When it comes to performances in the NFL, the best ones, the memorable ones, the so called top 10 series’ kind are often the ones being found all over the sports internet world. The quarterback position is frequently associated with those stories and top 10 best quarterbacks achievements is a hot topic among readers. However, I’ve decided to take a different approach. Who has been on the opposite side of the spectrum? Who are the quarterbacks that consistently performed the worst in the playoffs?
I used a few criteria to define the worse playoff quarterbacks. They are as follows:
a) Confined to the Super Bowl Era – If you are wondering where Y.A. Tittle is on the list, this restriction is the reason why he is not there. I’ve decided to go with just quarterbacks in the Super Bowl era.
b) No Rings – To qualify for the list a quarterback had to be ringless. That is why players like Peyton Manning, Steve Young, and Brett Favre are not on the list. Even though they had mixed success in the playoffs, and are criticized for some pretty bad playoff games, they still all won a ring.
c) At least five playoff starts – I didn’t want to go with guys that played just one bad game.
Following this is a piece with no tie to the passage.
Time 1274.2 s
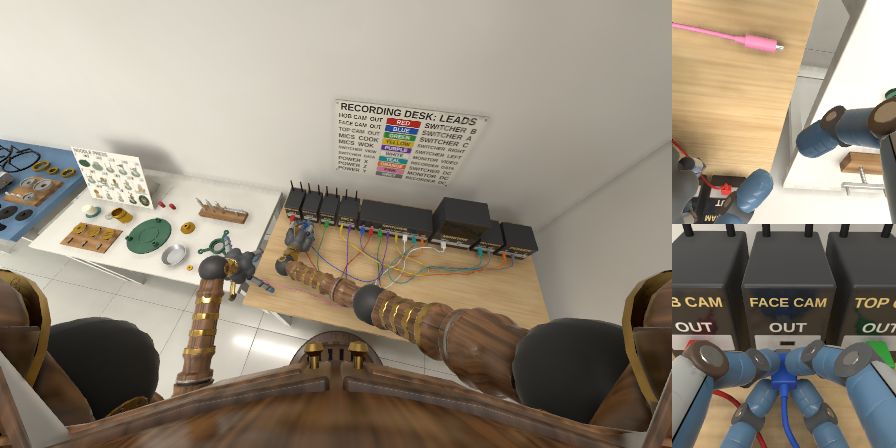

This list has guys that repeatedly were bad in the playoffs with multiple playoff teams; players that were consistently good enough in the regular season to win at least 10 games, but not good enough to take their team to the next level.
d) Stats vs. Wins and Losses – I’ve tried to use a mix of the two. If a quarterback had a lot of good stats, it meant to me that he wasn't as much to blame for the playoff defeats as another one that was putting up bad numbers. I also tried to look at the number of playoff wins the quarterback had and the surrounding talent on those teams. The more surrounding talent, the more unacceptable the playoff failure became. There is no way to be 100 percent scientific with that, but I tried my best to balance the two elements.
Here is my list of the 10 biggest playoffs underachievers in NFL history. Playoffs record in (parenthesis).
10) Donovan McNabb (9-6) - 322 completions, 540 attempts, 3,522 yards, 23 touchdowns, 16 interceptions, and a 80.8 QB rating – There are a couple of reasons why he makes my list. Even though he has a nice winning playoff percentage compared to some other guys on the list, he is also 1-4 in NFC Championship Games and 0-1 in the Super Bowl.
In the regular season, he is known for not throwing many picks. His one interception every 47.8 regular season pass attempts is one of the best in NFL history. In the postseason, he throws a pick every 33.7 attempts. He played big in the 2004 NFC Championship and had 357 yards passing in the Super Bowl loss, which was only a 24-21 defeat. He also had 100 yards passing and three picks in the 2003 NFC Championship Game and three picks in the Super Bowl. In the regular season he sports an 85.9 QB rating that drops to 80.6 in the playoffs. He has had too much success to be near the top of the disappointing list, but a 1-4 NFC Championship record and no rings is enough for him to belong in the top 10.